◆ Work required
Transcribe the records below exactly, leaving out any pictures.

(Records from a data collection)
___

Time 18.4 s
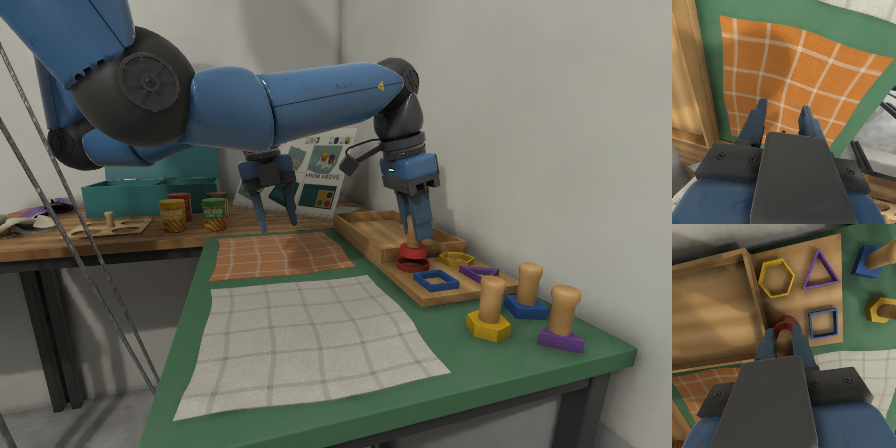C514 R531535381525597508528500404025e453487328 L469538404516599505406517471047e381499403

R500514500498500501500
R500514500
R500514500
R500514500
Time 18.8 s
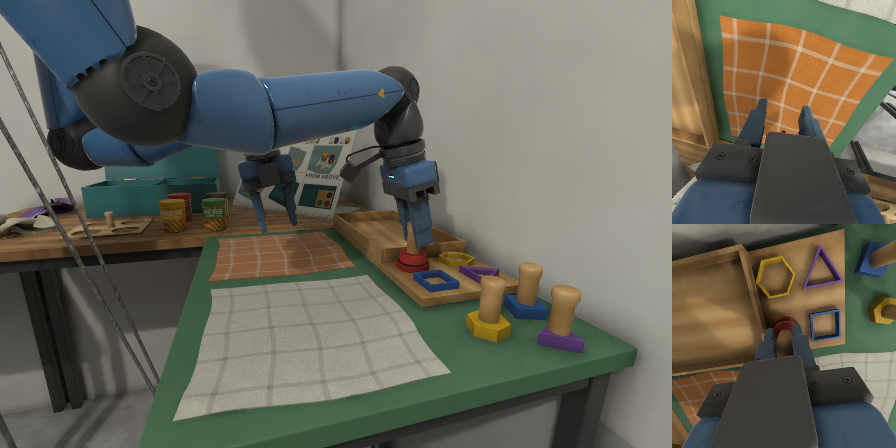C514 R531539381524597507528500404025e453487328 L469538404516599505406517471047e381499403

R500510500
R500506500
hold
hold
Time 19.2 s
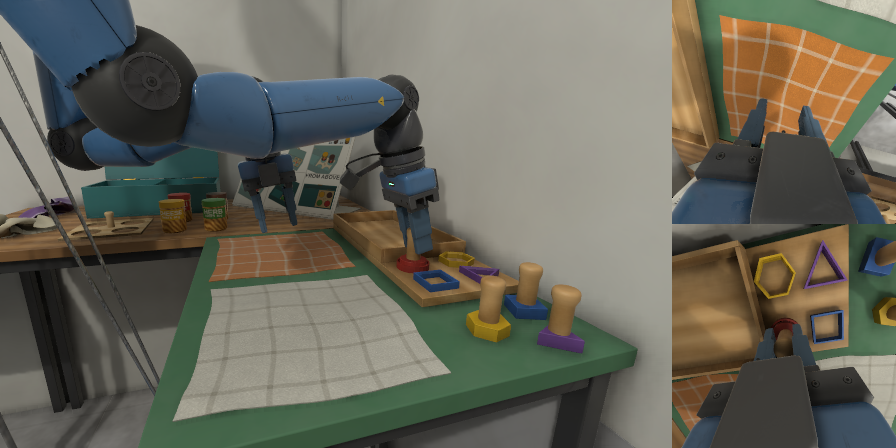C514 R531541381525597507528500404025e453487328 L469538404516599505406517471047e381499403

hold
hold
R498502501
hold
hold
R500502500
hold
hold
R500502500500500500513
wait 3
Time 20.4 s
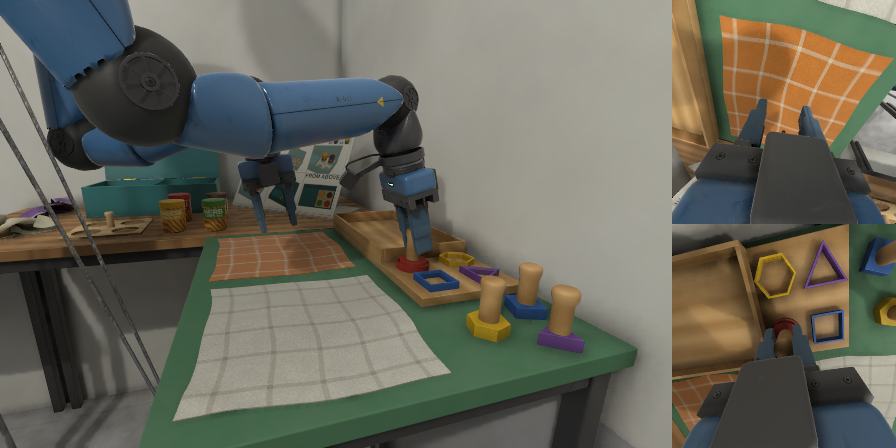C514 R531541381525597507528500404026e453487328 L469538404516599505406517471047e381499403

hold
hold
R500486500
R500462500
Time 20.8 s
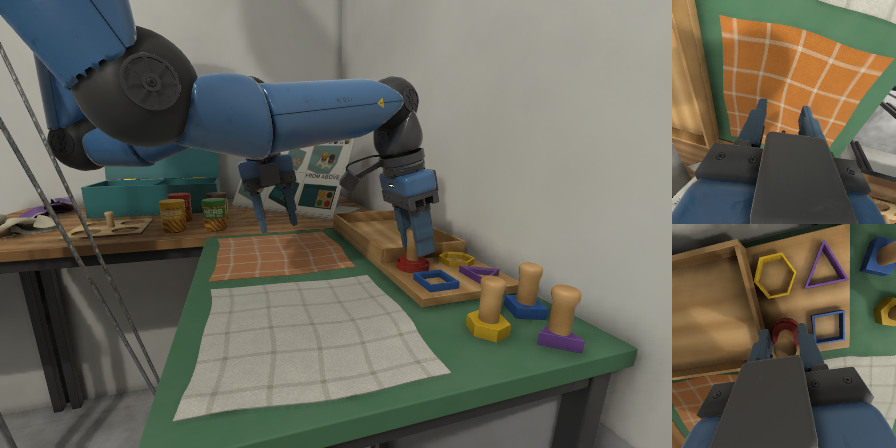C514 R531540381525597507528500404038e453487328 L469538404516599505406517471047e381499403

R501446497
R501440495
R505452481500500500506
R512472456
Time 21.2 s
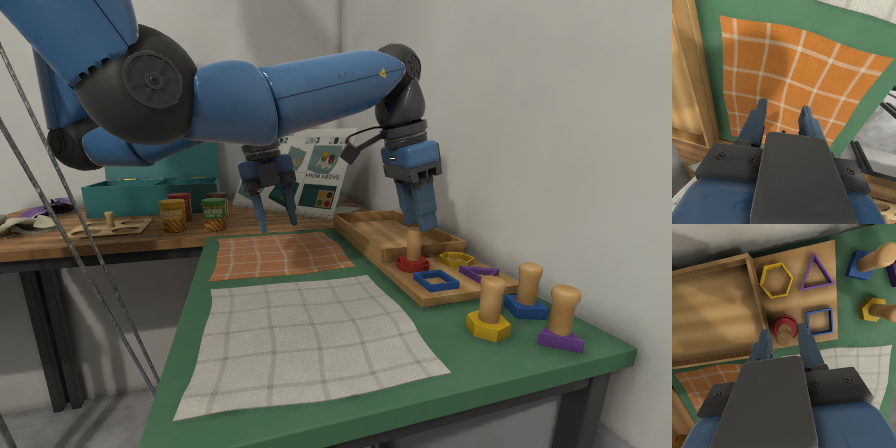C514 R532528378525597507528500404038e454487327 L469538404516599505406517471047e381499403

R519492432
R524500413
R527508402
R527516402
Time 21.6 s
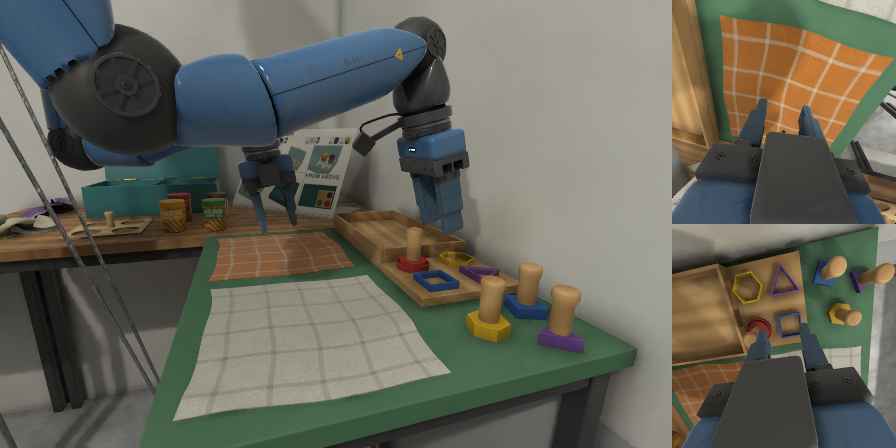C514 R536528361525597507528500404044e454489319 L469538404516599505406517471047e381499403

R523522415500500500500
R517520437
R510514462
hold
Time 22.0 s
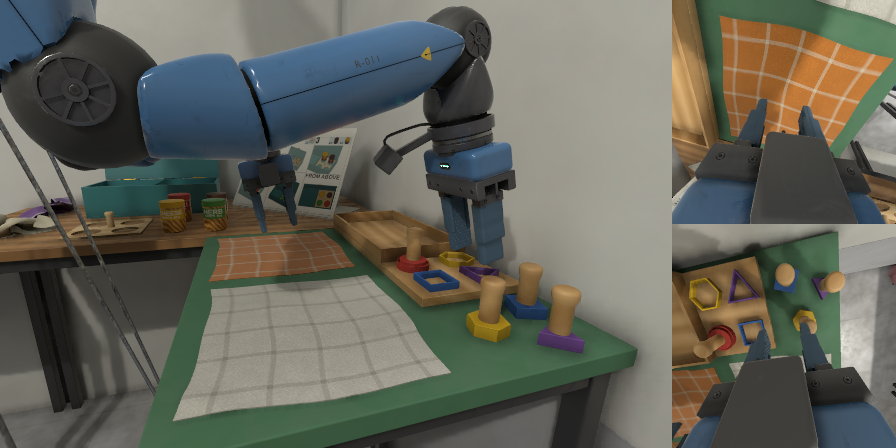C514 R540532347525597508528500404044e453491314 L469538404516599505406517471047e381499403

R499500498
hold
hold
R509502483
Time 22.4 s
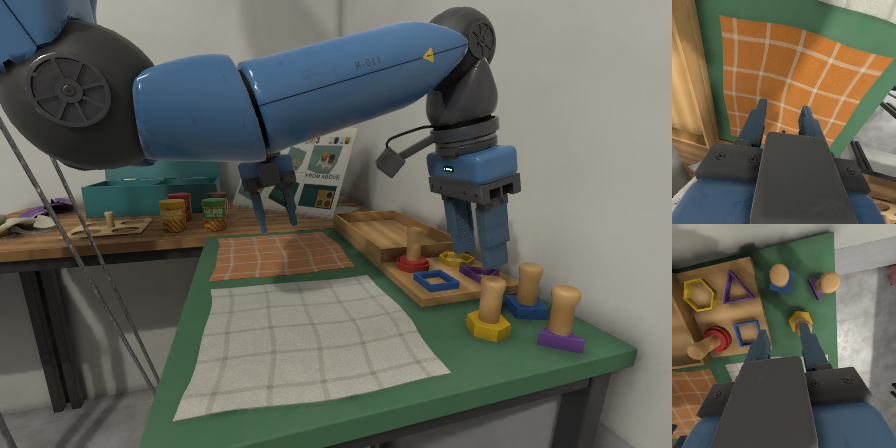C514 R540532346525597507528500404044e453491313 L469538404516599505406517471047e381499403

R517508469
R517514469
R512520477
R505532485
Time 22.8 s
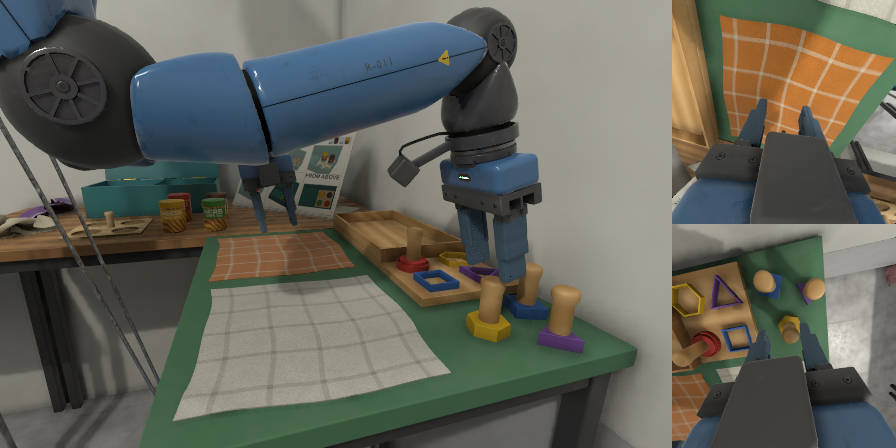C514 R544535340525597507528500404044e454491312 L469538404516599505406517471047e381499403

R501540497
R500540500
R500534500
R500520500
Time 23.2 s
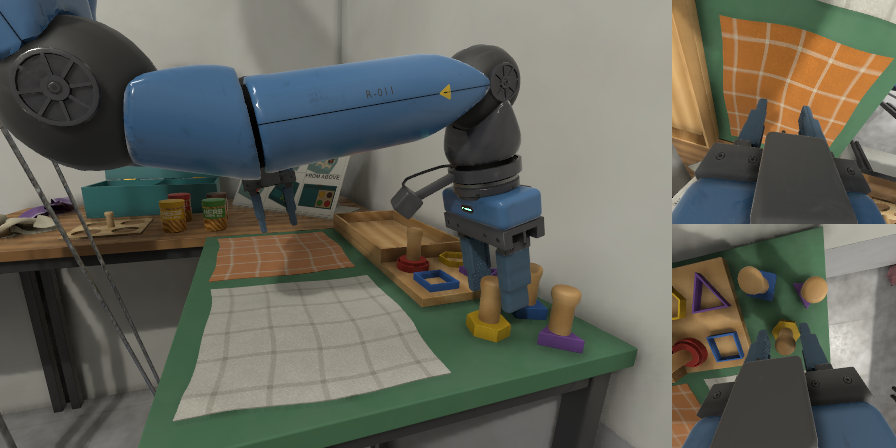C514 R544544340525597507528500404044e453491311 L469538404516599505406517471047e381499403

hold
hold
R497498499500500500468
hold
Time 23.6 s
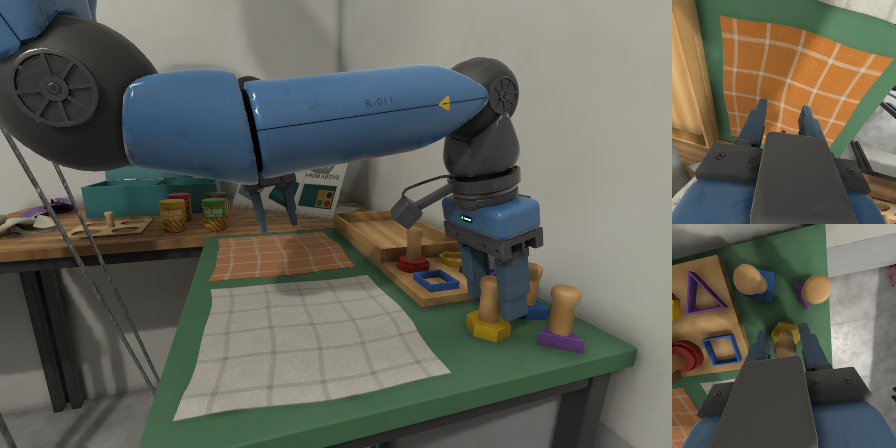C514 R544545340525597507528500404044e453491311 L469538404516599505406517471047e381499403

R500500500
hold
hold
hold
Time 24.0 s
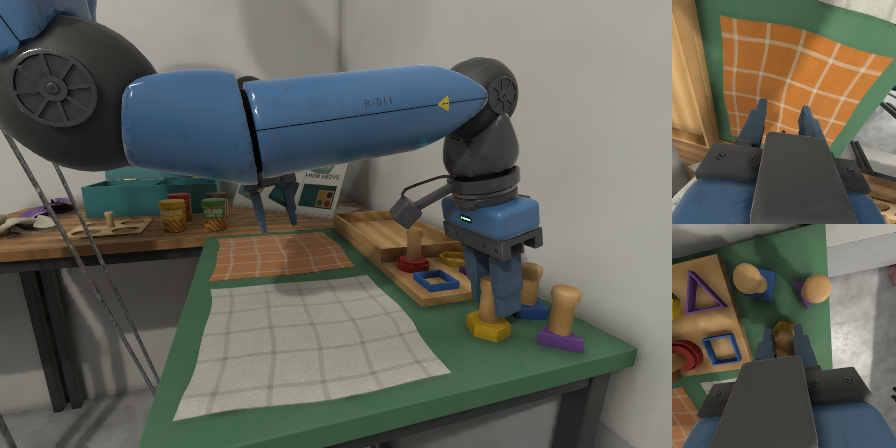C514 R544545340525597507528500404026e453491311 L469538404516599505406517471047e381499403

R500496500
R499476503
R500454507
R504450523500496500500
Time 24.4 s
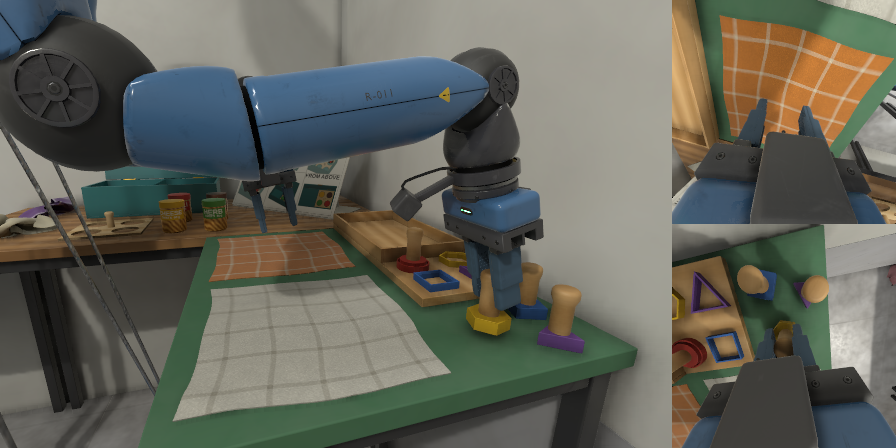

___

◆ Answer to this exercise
Time 18.4 s
C514 R531535381525597508528500404025e453487328 L469538404516599505406517471047e381499403

R500514500498500501500
R500514500
R500514500
R500514500
Time 18.8 s
C514 R531539381524597507528500404025e453487328 L469538404516599505406517471047e381499403

R500510500
R500506500
hold
hold
Time 19.2 s
C514 R531541381525597507528500404025e453487328 L469538404516599505406517471047e381499403

hold
hold
R498502501
hold
hold
R500502500
hold
hold
R500502500500500500513
wait 3
Time 20.4 s
C514 R531541381525597507528500404026e453487328 L469538404516599505406517471047e381499403

hold
hold
R500486500
R500462500
Time 20.8 s
C514 R531540381525597507528500404038e453487328 L469538404516599505406517471047e381499403

R501446497
R501440495
R505452481500500500506
R512472456
Time 21.2 s
C514 R532528378525597507528500404038e454487327 L469538404516599505406517471047e381499403

R519492432
R524500413
R527508402
R527516402
Time 21.6 s
C514 R536528361525597507528500404044e454489319 L469538404516599505406517471047e381499403

R523522415500500500500
R517520437
R510514462
hold
Time 22.0 s
C514 R540532347525597508528500404044e453491314 L469538404516599505406517471047e381499403

R499500498
hold
hold
R509502483
Time 22.4 s
C514 R540532346525597507528500404044e453491313 L469538404516599505406517471047e381499403

R517508469
R517514469
R512520477
R505532485
Time 22.8 s
C514 R544535340525597507528500404044e454491312 L469538404516599505406517471047e381499403

R501540497
R500540500
R500534500
R500520500
Time 23.2 s
C514 R544544340525597507528500404044e453491311 L469538404516599505406517471047e381499403

hold
hold
R497498499500500500468
hold
Time 23.6 s
C514 R544545340525597507528500404044e453491311 L469538404516599505406517471047e381499403

R500500500
hold
hold
hold
Time 24.0 s
C514 R544545340525597507528500404026e453491311 L469538404516599505406517471047e381499403

R500496500
R499476503
R500454507
R504450523500496500500
Time 24.4 s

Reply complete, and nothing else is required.